The Metaverse Is Not A Real Thing

I can’t quite believe how much ink has been spilled these last few months about a concept that doesn’t exist and is — at best — a pipe dream. The metaverse is not a thing. It’s meaningless. Facebook had an hour long keynote event which wholly consisted of computer-generated sequences of floating Memoji/Xbox avatars. Microsoft joined the fray with similarly unsubstantiated claims that Teams is becoming a metaverse.

The bandwagoning of the name ‘metaverse’ is dumb, but I’m not really interested in that aspect. I’m just going to ignore all of that misappropriation. Marketing teams always do stupid stuff; see the ongoing misappropriation by mobile carriers about what 5G can do.

I take the meaning of “metaverse” to be the generally accepted idea that people will wear some kind of headset or glasses and be able to access a virtual world, meeting up with others in some kind of virtual geography. The realism and quality of the experience is promised to be so good that your brain believes you are actually there, with your senses succumbing to the generated interface such that you can suspend disbelief that what you are interacting with is not actually there. Perhaps it is not an all-encompassing experience, but instead augmented reality avatars/objects appear to materialise in the space around you and behave accordingly.

Either way, it’s not feasible. It’s not a real thing because it is not grounded in any sort of technological truth. There’s not a tech demo on earth that can deliver anything close to that description; nothing bespoke exists and something for the mass market is even more illusory. It’s not a real thing.

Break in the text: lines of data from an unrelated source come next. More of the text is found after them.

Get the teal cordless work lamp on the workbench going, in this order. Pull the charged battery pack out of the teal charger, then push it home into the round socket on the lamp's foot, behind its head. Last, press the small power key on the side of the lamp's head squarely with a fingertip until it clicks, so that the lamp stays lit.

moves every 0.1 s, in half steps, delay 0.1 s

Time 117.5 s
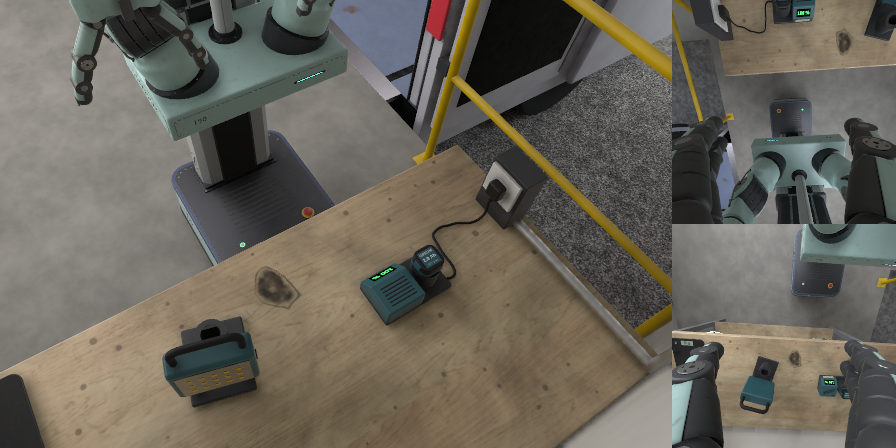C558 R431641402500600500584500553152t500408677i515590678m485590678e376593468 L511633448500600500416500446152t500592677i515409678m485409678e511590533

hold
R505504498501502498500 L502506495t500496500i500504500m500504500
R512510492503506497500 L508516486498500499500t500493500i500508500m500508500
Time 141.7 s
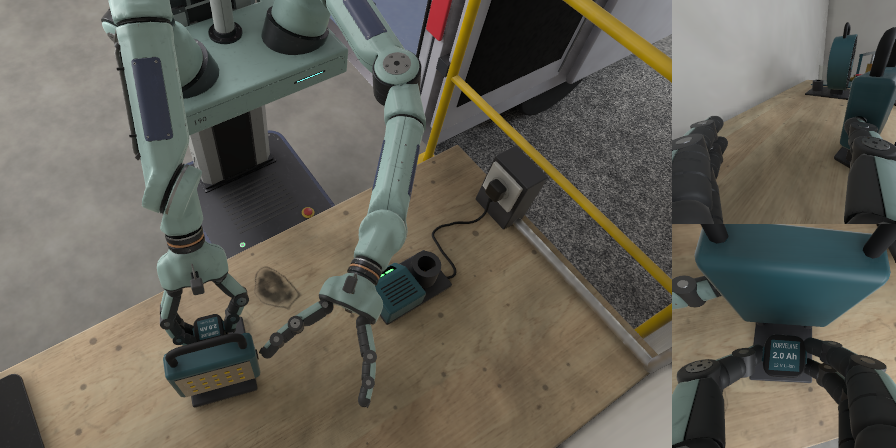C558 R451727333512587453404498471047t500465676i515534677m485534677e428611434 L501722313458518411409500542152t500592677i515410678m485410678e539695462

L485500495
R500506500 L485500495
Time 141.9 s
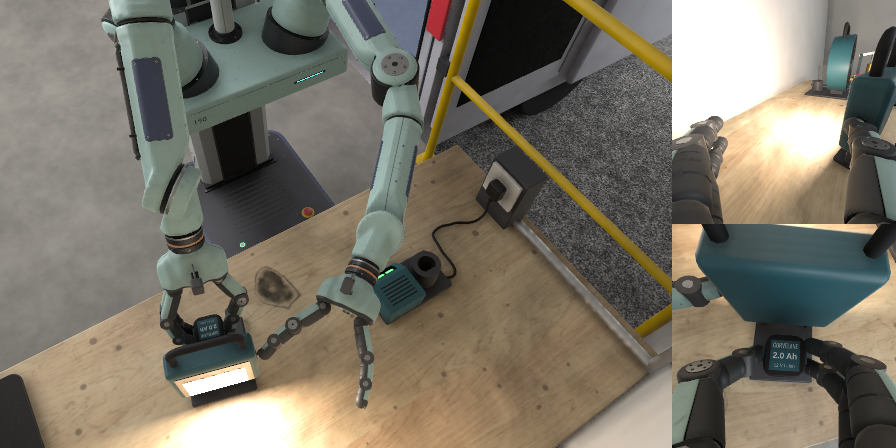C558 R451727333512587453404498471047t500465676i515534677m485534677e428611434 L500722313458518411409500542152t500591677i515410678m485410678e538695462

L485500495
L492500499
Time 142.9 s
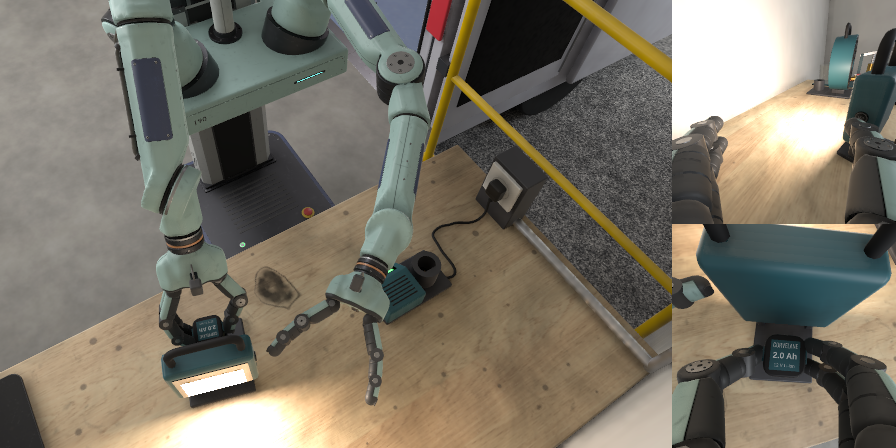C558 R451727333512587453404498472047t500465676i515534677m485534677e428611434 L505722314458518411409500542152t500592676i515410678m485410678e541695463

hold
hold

Break apart the vision to any individual element and the state of the art technology is nowhere close to good enough. Realtime visual fidelity has to advance leaps and bounds to be as convincingly legitimate as what Facebook ‘demonstrated’ in its mockups. I’d love to know how long it took whatever render farm they used to make these videos. Probably, days. Even the mockups aren’t what I’d call convincing to a human, because the avatars look like avatars and not people. If that is the aim, forget it. We can’t even get CGI people in Hollywood movies to reliably break through the uncanny valley, and these films take months to generate a single second of footage. For a portable headset, it’s not even on the horizon. Five years. Ten years. Maybe longer. It’s not going to happen.

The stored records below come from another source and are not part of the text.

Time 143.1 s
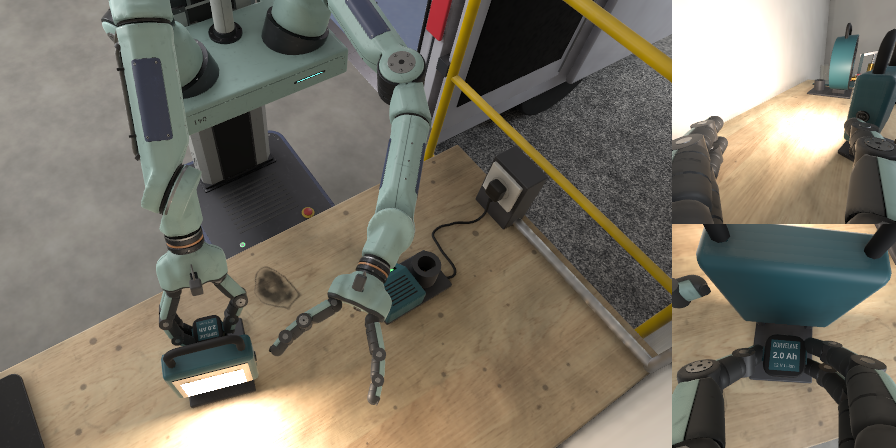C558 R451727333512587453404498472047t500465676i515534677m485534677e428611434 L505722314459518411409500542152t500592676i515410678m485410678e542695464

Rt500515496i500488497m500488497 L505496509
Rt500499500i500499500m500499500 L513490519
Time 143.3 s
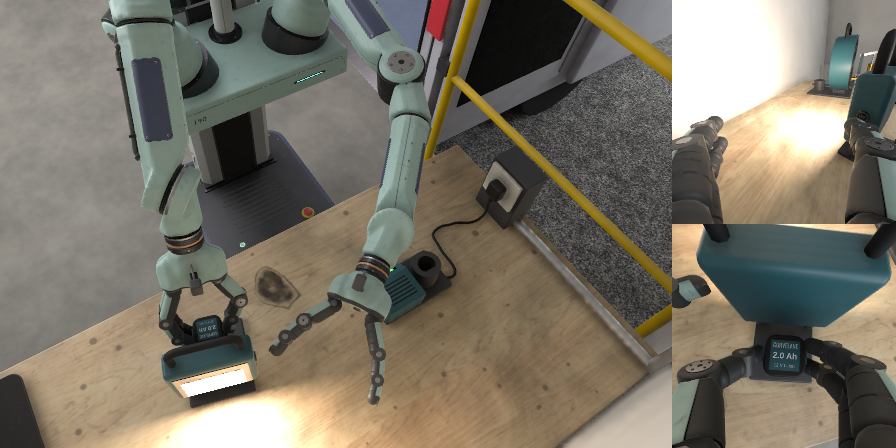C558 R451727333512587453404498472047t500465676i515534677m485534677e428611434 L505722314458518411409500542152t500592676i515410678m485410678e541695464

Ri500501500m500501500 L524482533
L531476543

Graphics are just one of a thousand problems. All the other senses need to be satiated too for a start and the technology for generating synthetic smells, tastes and touch is so much further behind where we are at with GPUs for photorealistic imagery. One of the things that motivated me to write up this ridiculousness in a blog post is this fencing demo from Facebook’s Meta keynote. Zuckerberg is shown to be playing against a hologram of a professional athlete, waving swords at each other. In the demo, when he lunges, she parries with the swords perfectly stopping in mid-air. How on earth is that going to be possible to do, outside of a visual effects mockup? There’s no way to recreate the sensation of metal hitting metal and the sabres rebounding. Rather than an in-air clash of swords, the real sword is just going to pass right through the VR one. A vibration motor and some haptic feedback doesn’t cut it, although that doesn’t stop Zuckerberg miming contact and saying “that’s a little too realistic”. Lest we forget network latency hurdles or a myriad of other issues of course.

What these companies are touting is a fully immersive, engrossing, alternate world is only a few years away, just out of sight. The truth is it’s not anywhere close. I’m not a denier of augmented reality technology altogether. There will be continued small and meaningful improvements to the enterprise and consumer offerings, many of which will find their niche and bring genuine utility and/or entertainment. It will be able to enhance our life. For instance, VR gaming is basically already here, save for some less clunky hardware to use it on and some nice graphics. I could even see how a portable headset, or smart glasses, product could replace the phone in the medium term, as the primary communications device for humanity. The power-efficient-yet-technically-capable hardware to pull that off is still a ways out — maybe ten years, probably twenty — but it’s a plausible future that is deserving of consideration. I’d put that idea in the same bucket as self-driving cars or consumer space travel. These things live in the realm of tech demo today, but they have shown feasibility and appear attainable. Contrast that to the “metaverse”, which is merely made-up fantasy.